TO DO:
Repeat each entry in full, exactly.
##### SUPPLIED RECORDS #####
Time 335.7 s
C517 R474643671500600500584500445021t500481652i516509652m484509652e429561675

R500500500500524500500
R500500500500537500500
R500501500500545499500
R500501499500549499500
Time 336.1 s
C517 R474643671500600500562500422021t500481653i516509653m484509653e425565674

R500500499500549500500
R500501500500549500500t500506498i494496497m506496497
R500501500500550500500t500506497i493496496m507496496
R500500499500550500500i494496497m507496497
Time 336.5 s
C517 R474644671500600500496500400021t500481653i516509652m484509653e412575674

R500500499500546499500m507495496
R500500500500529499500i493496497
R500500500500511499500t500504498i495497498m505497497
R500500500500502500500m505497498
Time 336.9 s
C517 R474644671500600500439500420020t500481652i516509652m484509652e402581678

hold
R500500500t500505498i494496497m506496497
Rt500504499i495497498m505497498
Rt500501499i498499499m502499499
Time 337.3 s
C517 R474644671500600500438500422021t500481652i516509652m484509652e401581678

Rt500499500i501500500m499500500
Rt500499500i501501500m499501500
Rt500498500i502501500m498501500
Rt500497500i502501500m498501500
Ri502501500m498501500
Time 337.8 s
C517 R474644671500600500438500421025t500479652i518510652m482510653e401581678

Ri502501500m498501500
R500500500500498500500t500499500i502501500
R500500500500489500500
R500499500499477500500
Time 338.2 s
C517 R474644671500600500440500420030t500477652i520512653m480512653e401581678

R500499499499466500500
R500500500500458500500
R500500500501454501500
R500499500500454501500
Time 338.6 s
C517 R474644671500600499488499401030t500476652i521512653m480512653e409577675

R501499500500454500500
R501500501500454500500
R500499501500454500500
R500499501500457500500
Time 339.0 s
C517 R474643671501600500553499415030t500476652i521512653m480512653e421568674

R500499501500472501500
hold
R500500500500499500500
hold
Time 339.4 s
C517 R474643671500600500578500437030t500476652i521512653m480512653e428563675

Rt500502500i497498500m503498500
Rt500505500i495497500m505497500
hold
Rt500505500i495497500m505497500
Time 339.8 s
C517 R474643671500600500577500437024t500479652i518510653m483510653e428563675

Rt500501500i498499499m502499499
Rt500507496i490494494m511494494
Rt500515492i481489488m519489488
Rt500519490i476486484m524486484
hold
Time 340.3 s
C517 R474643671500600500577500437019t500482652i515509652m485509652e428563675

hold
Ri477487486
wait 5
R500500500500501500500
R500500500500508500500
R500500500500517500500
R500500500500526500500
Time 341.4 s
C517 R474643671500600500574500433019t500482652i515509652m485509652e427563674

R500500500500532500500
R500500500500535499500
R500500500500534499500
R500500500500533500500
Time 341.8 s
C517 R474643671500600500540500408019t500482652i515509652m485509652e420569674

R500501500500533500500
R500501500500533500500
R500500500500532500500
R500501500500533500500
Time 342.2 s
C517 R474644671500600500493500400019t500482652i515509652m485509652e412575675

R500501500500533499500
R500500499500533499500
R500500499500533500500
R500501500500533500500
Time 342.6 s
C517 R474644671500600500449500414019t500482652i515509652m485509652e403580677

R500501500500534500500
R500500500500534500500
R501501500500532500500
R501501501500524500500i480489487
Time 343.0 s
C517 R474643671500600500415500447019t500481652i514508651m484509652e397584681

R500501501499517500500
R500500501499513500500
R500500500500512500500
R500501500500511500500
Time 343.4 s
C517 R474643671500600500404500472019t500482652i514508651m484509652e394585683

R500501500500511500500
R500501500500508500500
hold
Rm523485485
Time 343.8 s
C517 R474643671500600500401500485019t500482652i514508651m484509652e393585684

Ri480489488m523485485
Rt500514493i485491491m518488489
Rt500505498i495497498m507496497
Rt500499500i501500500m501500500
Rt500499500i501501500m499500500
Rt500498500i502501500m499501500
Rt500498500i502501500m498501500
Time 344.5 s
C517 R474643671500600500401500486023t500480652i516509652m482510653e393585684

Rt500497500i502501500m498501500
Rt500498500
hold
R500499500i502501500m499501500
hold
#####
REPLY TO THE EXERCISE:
Time 335.7 s
C517 R474643671500600500584500445021t500481652i516509652m484509652e429561675

R500500500500524500500
R500500500500537500500
R500501500500545499500
R500501499500549499500
Time 336.1 s
C517 R474643671500600500562500422021t500481653i516509653m484509653e425565674

R500500499500549500500
R500501500500549500500t500506498i494496497m506496497
R500501500500550500500t500506497i493496496m507496496
R500500499500550500500i494496497m507496497
Time 336.5 s
C517 R474644671500600500496500400021t500481653i516509652m484509653e412575674

R500500499500546499500m507495496
R500500500500529499500i493496497
R500500500500511499500t500504498i495497498m505497497
R500500500500502500500m505497498
Time 336.9 s
C517 R474644671500600500439500420020t500481652i516509652m484509652e402581678

hold
R500500500t500505498i494496497m506496497
Rt500504499i495497498m505497498
Rt500501499i498499499m502499499
Time 337.3 s
C517 R474644671500600500438500422021t500481652i516509652m484509652e401581678

Rt500499500i501500500m499500500
Rt500499500i501501500m499501500
Rt500498500i502501500m498501500
Rt500497500i502501500m498501500
Ri502501500m498501500
Time 337.8 s
C517 R474644671500600500438500421025t500479652i518510652m482510653e401581678

Ri502501500m498501500
R500500500500498500500t500499500i502501500
R500500500500489500500
R500499500499477500500
Time 338.2 s
C517 R474644671500600500440500420030t500477652i520512653m480512653e401581678

R500499499499466500500
R500500500500458500500
R500500500501454501500
R500499500500454501500
Time 338.6 s
C517 R474644671500600499488499401030t500476652i521512653m480512653e409577675

R501499500500454500500
R501500501500454500500
R500499501500454500500
R500499501500457500500
Time 339.0 s
C517 R474643671501600500553499415030t500476652i521512653m480512653e421568674

R500499501500472501500
hold
R500500500500499500500
hold
Time 339.4 s
C517 R474643671500600500578500437030t500476652i521512653m480512653e428563675

Rt500502500i497498500m503498500
Rt500505500i495497500m505497500
hold
Rt500505500i495497500m505497500
Time 339.8 s
C517 R474643671500600500577500437024t500479652i518510653m483510653e428563675

Rt500501500i498499499m502499499
Rt500507496i490494494m511494494
Rt500515492i481489488m519489488
Rt500519490i476486484m524486484
hold
Time 340.3 s
C517 R474643671500600500577500437019t500482652i515509652m485509652e428563675

hold
Ri477487486
wait 5
R500500500500501500500
R500500500500508500500
R500500500500517500500
R500500500500526500500
Time 341.4 s
C517 R474643671500600500574500433019t500482652i515509652m485509652e427563674

R500500500500532500500
R500500500500535499500
R500500500500534499500
R500500500500533500500
Time 341.8 s
C517 R474643671500600500540500408019t500482652i515509652m485509652e420569674

R500501500500533500500
R500501500500533500500
R500500500500532500500
R500501500500533500500
Time 342.2 s
C517 R474644671500600500493500400019t500482652i515509652m485509652e412575675

R500501500500533499500
R500500499500533499500
R500500499500533500500
R500501500500533500500
Time 342.6 s
C517 R474644671500600500449500414019t500482652i515509652m485509652e403580677

R500501500500534500500
R500500500500534500500
R501501500500532500500
R501501501500524500500i480489487
Time 343.0 s
C517 R474643671500600500415500447019t500481652i514508651m484509652e397584681

R500501501499517500500
R500500501499513500500
R500500500500512500500
R500501500500511500500
Time 343.4 s
C517 R474643671500600500404500472019t500482652i514508651m484509652e394585683

R500501500500511500500
R500501500500508500500
hold
Rm523485485
Time 343.8 s
C517 R474643671500600500401500485019t500482652i514508651m484509652e393585684

Ri480489488m523485485
Rt500514493i485491491m518488489
Rt500505498i495497498m507496497
Rt500499500i501500500m501500500
Rt500499500i501501500m499500500
Rt500498500i502501500m499501500
Rt500498500i502501500m498501500
Time 344.5 s
C517 R474643671500600500401500486023t500480652i516509652m482510653e393585684

Rt500497500i502501500m498501500
Rt500498500
hold
R500499500i502501500m499501500
hold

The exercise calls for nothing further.